When all is said and done it will turn out that even if you actually paid off your mortgage, you don’t really own your house. The Government does.
On January 21st, Lloyd Blankfein left a peculiar voicemail message on the work phones of his employees at Goldman Sachs. Fast becoming America's pre-eminent Marvel Comics supervillain, the CEO used the call to deploy his secret weapon: a pair of giant, nuclear-powered testicles.
the solution is to say the deffective mortgage is no longer attached to the real property and is an unsecured claim. thus there is no lien to cloud the title.
Legally you are 100% correct ... I don’t know if we have the gonads to throw the “too big to fail” banks onto the rocks ... as they deserve.
But you can bet the government will find some way to prevent those homeowners from getting a free home at the expense of the financial system.
Actually, they hire a speed-reader to mock our system.
“Things are going down the toilet at warp speed, November cant get here soon enough.”
Sorry, Charlie, a Republican Congress (assuming such a thing comes about) is not going to have a quick fix for this problem.
It would be nice to see comments from a former General Counsel of a large title company.

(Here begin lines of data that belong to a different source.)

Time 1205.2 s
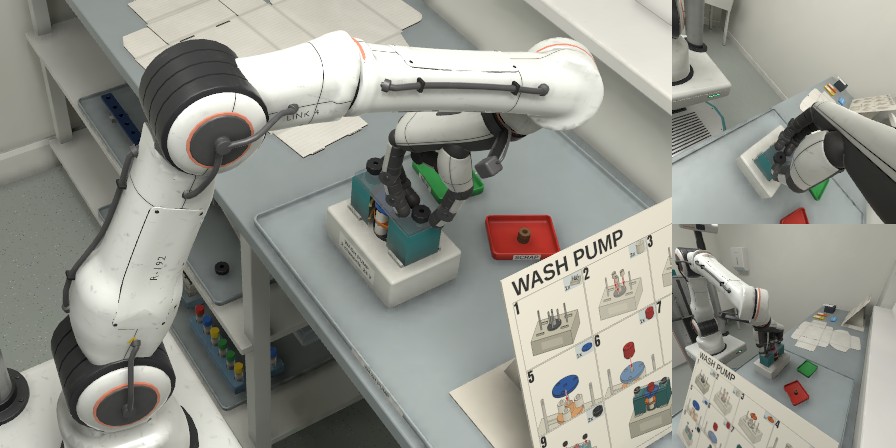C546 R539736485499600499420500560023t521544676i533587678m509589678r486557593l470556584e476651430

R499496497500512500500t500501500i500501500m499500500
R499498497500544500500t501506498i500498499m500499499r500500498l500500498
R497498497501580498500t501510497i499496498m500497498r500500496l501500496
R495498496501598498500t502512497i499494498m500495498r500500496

Exactly what are title companies likely to require before insuring title to properties that have passed through foreclosure?
Deficiencies in recorded chains of title can be fixed with curative paperwork if everyone in the chain of title will execute the required documents (at least that’s true in Texas). If previous owners of mortgages no longer exist or if their managers cannot determine for certain that they previously owned the mortgages (and so refuse to sign anything), then you gotta problemo Cochise. Otherwise, rack ‘em up and play pool.
There could be 10's of thousands of people guilty of FRAUD...if not a million or more.
Million of folks who are now paying mortgages may find they don't have clear title.